October Employment Data: Disappointing But Not Uniformly Bad

Although the spike in the unemployment rate to 10.2% is attracting most of the attention because of its presumed psychological implication, the rest of the employment data for October paints a somewhat more complex picture of the labor market.

As we have emphasized repeatedly in this space, despite its high visibility as a barometer of labor market conditions, the unemployment rate is a lagging indicator and typically tends to drift higher in the early stage of an economic recovery (and, as such, it is not a useful gauge for detecting relatively changes in labor market conditions around turning points in the cycle).

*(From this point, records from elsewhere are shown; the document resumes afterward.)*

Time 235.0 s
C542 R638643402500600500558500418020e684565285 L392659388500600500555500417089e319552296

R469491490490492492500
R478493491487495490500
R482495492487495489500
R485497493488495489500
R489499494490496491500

The reason for that seeming paradox is that the rate tends to move higher due to an expansion of the civilian labor force as a result of previously discouraged workers that return to it when the economic environment starts improving. Still, in October, the spike in the unemployment rate was not caused by an increase in the size of the labor force but by a huge decline (-589,000) in household employment. (This is a survey completely separate from the establishment survey that produces the nonfarm payroll data).

What is becoming an increasingly curious pattern here is that there is a very big gap that has opened up between the household employment data and the payroll data, as the former have declined by a total of 1.77 million in the last three months alone versus a total decline of "only" 563,000 in payroll employment during the same period. Such gaps between the two surveys are not totally unheard of over a number of a few months but, ultimately, that gap will need to narrow moving forward. Given that the improving trend in payrolls has been well established by now and is unlikely to be reversed suddenly (despite the fact that they are still turning out monthly declines), the most likely outcome is that the gap will diminish with household employment improving somewhat and the unemployment rate dipping in the next couple of months.

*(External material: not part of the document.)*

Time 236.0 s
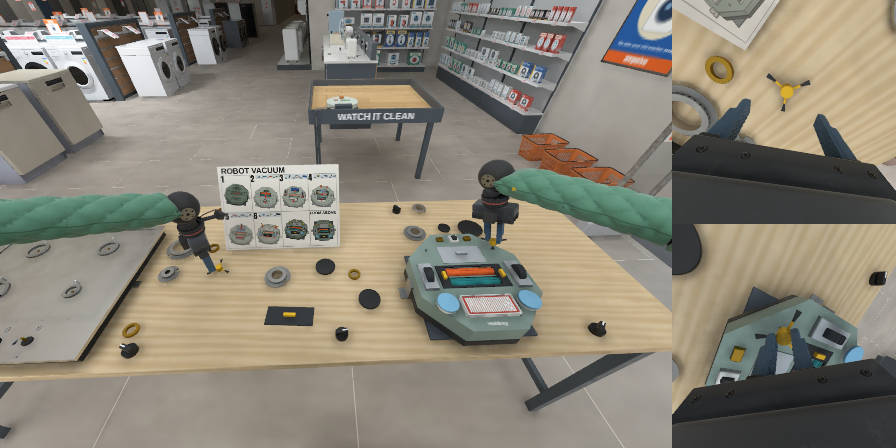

In fact, the payroll trend continues to improve, as the 190,000 decline in October was accompanied by a 91,000 net upward revision to the previous two months. This brings the average decline in payrolls in the most recent 3-month period to 188,000 versus 357,000 in the prior three months and 690,000 in the first quarter of the year. In other words, things are getting steadily, and appreciably, better on the labor market front, but not fast enough to project a confident turnaround of the employment picture.

One element that was relatively disappointing in today's data was that the average workweek remained at its cycle-low of 33.0 hours. Normally, an upward drift in the workweek (despite its heavily choppy pattern on a month-to-month basis) is supposed to precede a pick up in hiring patterns, as companies tend to utilize their existing labor force more intensely first (when the economic environment starts improving) before they hire more workers.

All in all, despite the eye-catching pop in the unemployment rate, the employment report did little to challenge the premise that an economic recovery is slowly getting underway but it did reinforce the view that this recovery will be of the moderate variety for some time.